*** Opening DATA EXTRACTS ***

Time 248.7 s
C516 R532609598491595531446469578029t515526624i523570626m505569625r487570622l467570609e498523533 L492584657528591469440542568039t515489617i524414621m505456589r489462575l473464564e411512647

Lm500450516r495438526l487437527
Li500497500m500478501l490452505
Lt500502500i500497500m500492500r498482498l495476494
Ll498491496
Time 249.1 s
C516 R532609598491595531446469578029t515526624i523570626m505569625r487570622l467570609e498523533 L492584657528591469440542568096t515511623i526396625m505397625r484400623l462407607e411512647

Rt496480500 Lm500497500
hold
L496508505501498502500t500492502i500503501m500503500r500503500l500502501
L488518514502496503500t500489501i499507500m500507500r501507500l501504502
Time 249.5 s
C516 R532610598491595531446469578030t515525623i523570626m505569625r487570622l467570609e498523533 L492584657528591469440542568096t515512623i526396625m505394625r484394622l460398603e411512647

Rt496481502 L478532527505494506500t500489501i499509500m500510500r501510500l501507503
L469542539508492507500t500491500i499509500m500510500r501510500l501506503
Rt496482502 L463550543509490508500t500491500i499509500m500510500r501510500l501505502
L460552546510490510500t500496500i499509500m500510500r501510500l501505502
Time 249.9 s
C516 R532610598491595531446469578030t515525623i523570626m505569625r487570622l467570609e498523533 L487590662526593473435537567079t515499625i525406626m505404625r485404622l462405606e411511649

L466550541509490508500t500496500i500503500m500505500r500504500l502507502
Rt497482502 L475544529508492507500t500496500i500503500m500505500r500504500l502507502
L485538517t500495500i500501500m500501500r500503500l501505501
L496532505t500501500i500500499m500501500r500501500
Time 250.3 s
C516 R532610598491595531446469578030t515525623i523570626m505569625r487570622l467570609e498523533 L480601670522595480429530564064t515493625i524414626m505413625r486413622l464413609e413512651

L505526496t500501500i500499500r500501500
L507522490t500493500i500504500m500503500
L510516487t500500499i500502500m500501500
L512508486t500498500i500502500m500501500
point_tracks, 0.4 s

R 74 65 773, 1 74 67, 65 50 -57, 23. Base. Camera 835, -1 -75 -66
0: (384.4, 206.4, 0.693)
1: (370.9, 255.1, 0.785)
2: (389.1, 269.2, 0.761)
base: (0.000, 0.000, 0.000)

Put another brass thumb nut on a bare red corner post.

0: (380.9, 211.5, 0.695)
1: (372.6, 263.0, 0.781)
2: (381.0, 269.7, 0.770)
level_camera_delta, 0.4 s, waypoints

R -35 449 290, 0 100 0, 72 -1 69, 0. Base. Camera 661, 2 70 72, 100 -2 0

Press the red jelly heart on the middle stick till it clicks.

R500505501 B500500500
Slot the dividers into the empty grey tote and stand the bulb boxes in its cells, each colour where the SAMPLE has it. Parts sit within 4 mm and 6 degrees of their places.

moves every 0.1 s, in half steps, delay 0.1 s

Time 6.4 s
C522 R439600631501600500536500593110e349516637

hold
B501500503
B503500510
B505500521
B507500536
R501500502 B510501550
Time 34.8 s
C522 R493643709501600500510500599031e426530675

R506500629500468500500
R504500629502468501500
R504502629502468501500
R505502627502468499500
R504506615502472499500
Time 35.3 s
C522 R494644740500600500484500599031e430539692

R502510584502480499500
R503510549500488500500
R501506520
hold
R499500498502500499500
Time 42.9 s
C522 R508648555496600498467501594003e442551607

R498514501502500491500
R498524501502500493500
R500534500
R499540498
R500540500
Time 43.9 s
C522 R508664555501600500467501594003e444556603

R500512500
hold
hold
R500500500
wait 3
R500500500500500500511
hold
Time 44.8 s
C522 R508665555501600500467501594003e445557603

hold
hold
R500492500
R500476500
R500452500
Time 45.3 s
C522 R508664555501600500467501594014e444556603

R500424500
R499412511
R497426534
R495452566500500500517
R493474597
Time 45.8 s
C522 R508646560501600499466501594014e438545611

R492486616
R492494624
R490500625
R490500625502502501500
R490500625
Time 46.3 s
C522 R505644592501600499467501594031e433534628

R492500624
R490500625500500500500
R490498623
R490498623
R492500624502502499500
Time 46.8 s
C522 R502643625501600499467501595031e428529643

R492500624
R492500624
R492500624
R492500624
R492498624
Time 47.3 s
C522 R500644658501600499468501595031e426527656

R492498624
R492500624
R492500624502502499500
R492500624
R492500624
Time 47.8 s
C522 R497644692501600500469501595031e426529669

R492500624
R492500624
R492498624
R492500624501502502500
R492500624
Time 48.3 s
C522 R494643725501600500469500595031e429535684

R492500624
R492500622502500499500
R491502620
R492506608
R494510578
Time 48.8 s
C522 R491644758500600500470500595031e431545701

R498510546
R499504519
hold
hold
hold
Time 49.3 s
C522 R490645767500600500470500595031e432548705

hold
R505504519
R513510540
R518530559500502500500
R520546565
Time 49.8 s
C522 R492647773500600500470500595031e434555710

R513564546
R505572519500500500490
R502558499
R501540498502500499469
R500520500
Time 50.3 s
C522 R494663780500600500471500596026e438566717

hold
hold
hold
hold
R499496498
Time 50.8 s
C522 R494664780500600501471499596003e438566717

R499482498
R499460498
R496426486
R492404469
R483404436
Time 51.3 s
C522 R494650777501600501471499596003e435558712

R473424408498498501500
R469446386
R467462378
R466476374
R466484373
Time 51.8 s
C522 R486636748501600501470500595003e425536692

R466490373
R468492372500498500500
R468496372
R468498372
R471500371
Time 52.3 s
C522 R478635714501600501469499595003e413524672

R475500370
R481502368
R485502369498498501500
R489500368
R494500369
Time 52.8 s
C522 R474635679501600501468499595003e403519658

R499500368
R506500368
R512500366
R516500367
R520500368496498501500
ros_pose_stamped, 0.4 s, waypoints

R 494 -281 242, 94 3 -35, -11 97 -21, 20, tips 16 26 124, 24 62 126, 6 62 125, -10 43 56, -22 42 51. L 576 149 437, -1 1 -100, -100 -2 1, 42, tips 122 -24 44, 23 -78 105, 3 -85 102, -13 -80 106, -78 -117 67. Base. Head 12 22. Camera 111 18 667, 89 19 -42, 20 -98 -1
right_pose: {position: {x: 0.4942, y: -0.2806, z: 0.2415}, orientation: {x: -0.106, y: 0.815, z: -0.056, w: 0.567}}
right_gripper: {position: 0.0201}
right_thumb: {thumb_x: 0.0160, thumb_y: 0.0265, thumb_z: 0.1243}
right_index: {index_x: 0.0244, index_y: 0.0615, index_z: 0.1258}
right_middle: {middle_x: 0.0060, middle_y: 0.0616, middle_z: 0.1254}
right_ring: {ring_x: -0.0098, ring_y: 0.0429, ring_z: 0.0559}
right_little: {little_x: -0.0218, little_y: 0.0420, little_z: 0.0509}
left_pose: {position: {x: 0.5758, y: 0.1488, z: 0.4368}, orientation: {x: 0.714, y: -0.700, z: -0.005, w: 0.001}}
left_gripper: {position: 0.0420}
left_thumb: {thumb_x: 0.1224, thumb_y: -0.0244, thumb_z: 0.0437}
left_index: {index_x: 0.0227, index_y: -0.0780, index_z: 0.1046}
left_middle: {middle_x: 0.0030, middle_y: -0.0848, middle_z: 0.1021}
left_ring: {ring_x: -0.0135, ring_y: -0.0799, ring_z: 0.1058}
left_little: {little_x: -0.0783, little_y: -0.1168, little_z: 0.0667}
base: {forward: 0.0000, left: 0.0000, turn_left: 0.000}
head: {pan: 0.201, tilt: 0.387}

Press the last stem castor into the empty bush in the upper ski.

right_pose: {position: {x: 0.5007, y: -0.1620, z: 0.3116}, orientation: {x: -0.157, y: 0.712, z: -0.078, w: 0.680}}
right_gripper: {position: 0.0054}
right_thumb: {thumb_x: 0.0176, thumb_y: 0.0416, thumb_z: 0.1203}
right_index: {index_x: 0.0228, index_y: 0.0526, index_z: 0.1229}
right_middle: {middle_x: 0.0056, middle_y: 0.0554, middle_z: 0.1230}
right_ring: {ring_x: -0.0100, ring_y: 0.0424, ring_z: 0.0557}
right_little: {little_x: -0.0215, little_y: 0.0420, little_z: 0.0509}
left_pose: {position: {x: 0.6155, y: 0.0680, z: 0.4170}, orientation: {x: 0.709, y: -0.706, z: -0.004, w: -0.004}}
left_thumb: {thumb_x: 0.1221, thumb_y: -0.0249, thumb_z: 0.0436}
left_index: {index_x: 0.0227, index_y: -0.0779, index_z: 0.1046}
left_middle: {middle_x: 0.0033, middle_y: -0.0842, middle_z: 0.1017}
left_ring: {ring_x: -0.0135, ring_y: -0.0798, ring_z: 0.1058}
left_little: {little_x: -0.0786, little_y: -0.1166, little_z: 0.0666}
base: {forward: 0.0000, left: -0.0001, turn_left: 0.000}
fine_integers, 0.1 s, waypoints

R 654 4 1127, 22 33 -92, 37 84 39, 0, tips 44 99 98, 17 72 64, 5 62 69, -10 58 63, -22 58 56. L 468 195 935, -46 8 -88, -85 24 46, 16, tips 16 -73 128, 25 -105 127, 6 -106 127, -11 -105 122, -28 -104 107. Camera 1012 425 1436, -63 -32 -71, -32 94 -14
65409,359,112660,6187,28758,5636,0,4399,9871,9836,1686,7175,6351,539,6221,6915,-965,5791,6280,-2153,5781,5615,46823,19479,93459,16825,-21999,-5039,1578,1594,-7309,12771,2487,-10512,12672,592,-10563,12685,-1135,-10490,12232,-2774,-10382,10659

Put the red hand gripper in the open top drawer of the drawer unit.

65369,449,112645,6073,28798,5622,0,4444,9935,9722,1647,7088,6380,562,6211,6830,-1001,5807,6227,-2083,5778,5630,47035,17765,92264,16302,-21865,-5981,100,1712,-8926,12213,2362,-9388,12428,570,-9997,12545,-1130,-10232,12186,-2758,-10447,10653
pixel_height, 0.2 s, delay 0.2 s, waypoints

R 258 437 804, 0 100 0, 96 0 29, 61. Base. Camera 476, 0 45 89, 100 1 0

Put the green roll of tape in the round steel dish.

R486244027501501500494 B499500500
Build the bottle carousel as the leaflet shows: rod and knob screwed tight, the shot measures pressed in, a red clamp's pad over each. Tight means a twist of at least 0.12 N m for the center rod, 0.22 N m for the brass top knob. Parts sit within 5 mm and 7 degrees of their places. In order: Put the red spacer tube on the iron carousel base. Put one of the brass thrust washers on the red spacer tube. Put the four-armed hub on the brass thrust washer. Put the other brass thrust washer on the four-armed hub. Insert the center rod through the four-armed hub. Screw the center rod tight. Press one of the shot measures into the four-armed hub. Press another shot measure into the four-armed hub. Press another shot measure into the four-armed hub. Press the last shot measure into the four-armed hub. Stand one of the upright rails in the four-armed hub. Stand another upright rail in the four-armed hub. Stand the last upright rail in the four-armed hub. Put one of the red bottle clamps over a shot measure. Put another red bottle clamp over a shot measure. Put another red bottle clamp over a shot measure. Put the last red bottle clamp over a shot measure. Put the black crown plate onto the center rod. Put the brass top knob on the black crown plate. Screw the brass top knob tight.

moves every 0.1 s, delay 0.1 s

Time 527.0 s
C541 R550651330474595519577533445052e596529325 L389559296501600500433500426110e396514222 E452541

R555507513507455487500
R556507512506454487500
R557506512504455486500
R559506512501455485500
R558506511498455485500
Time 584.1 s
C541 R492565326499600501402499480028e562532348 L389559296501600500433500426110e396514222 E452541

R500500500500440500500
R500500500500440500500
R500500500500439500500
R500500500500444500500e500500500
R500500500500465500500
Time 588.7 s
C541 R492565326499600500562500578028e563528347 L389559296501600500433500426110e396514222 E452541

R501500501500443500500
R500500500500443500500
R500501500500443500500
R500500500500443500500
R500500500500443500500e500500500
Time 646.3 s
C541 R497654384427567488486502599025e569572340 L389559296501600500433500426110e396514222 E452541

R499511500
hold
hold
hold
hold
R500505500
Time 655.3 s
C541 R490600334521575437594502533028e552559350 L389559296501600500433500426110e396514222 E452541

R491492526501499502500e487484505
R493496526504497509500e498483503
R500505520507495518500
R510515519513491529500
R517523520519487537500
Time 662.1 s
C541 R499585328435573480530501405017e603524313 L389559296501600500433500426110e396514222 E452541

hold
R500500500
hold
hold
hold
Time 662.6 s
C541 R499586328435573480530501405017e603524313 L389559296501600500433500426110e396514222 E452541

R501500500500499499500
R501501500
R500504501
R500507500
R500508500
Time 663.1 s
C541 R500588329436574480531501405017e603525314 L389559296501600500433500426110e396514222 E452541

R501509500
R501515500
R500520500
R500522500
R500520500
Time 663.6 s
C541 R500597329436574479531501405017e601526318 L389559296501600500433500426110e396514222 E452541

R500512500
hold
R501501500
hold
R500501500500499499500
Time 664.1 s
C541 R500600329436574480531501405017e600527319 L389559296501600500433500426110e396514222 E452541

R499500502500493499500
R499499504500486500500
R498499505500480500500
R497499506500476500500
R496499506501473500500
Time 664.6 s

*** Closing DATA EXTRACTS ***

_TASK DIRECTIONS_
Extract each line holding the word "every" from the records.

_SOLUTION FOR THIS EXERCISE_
moves every 0.1 s, in half steps, delay 0.1 s
moves every 0.1 s, delay 0.1 s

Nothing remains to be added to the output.